Complementary feeding: a Global Network cluster randomized controlled trial

Nancy F Krebs*, K Michael Hambidge, Manolo Mazariegos, Jamie Westcott, Norman Goco, Linda L Wright, Marion Koso-Thomas, Antoinette Tshefu, Carl Bose, Omrana Pasha, Robert Goldenberg, Elwyn Chomba, Waldemar Carlo, Mark Kindem, Abhik Das, Ty Hartwell, Elizabeth McClure and the Complementary Feeding Study Group

BMC Pediatrics 2011, 11:4 doi:10.1186/1471-2431-11-4

dominant effect of protein

Peter Woolf   (2011-03-17 09:16)  Foodwiki LLC email

I'm curious about the protein composition of the two diets. As you show in Table 1, the beef diet adds 13 or 19.5 g of protein for the 6-12 and 13-18 month range, while the cereal diet adds only 3.07 or 4.60 for each group.

RDA values for protein for infants up to 12 months are 13-14 g/day while for 1-3 years old is 16 g/day.

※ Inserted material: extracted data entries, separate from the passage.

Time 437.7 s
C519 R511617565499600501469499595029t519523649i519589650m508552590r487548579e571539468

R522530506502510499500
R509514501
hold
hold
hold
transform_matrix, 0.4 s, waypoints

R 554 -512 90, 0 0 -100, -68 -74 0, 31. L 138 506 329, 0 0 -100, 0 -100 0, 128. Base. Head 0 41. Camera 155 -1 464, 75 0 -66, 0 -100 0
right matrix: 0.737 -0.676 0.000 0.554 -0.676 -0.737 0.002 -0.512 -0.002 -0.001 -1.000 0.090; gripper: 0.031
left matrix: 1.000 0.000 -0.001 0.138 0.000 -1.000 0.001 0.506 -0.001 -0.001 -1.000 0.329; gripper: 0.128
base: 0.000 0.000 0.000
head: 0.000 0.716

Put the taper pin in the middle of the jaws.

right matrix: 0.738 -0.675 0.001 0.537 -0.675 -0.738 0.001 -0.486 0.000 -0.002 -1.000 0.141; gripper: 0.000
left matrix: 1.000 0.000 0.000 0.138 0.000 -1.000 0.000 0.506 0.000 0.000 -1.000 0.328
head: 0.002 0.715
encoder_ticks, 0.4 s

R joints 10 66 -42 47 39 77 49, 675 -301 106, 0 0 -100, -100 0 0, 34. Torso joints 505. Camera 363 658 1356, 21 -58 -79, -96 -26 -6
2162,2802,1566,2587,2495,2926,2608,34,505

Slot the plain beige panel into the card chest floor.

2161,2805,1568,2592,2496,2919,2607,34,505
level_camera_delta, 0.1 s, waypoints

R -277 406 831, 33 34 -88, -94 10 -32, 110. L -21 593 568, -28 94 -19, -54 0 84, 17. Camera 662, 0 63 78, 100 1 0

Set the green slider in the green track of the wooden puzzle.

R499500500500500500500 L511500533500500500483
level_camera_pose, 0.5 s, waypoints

In this case, the beef is providing 100% or more of the infant's RDA of protein, while the cereal is providing only ~20%.

The role of dietary protein on linear growth is well established when protein is limiting--which is likely to be the case here.

It would be interesting if in the study you also measured/estimated the protein intake per infant in both groups in each location. This would help to tease out the role of total protein from the meat/cereal comparison.